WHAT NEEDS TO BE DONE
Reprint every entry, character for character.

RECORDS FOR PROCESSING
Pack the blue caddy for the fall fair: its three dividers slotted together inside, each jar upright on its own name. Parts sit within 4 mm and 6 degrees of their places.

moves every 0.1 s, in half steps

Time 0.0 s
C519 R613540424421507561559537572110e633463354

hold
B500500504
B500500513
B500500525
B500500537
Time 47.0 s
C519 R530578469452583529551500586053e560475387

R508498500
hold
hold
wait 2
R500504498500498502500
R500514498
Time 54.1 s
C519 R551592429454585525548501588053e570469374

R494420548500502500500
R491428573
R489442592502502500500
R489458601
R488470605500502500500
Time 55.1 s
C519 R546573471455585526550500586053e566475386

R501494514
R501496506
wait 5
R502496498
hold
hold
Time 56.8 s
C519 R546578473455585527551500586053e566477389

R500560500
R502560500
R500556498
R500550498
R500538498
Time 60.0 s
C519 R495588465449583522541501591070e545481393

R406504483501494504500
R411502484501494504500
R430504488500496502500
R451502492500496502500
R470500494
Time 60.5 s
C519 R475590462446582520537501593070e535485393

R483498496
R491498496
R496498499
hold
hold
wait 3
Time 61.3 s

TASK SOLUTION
Pack the blue caddy for the fall fair: its three dividers slotted together inside, each jar upright on its own name. Parts sit within 4 mm and 6 degrees of their places.

moves every 0.1 s, in half steps

Time 0.0 s
C519 R613540424421507561559537572110e633463354

hold
B500500504
B500500513
B500500525
B500500537
Time 47.0 s
C519 R530578469452583529551500586053e560475387

R508498500
hold
hold
wait 2
R500504498500498502500
R500514498
Time 54.1 s
C519 R551592429454585525548501588053e570469374

R494420548500502500500
R491428573
R489442592502502500500
R489458601
R488470605500502500500
Time 55.1 s
C519 R546573471455585526550500586053e566475386

R501494514
R501496506
wait 5
R502496498
hold
hold
Time 56.8 s
C519 R546578473455585527551500586053e566477389

R500560500
R502560500
R500556498
R500550498
R500538498
Time 60.0 s
C519 R495588465449583522541501591070e545481393

R406504483501494504500
R411502484501494504500
R430504488500496502500
R451502492500496502500
R470500494
Time 60.5 s
C519 R475590462446582520537501593070e535485393

R483498496
R491498496
R496498499
hold
hold
wait 3
Time 61.3 s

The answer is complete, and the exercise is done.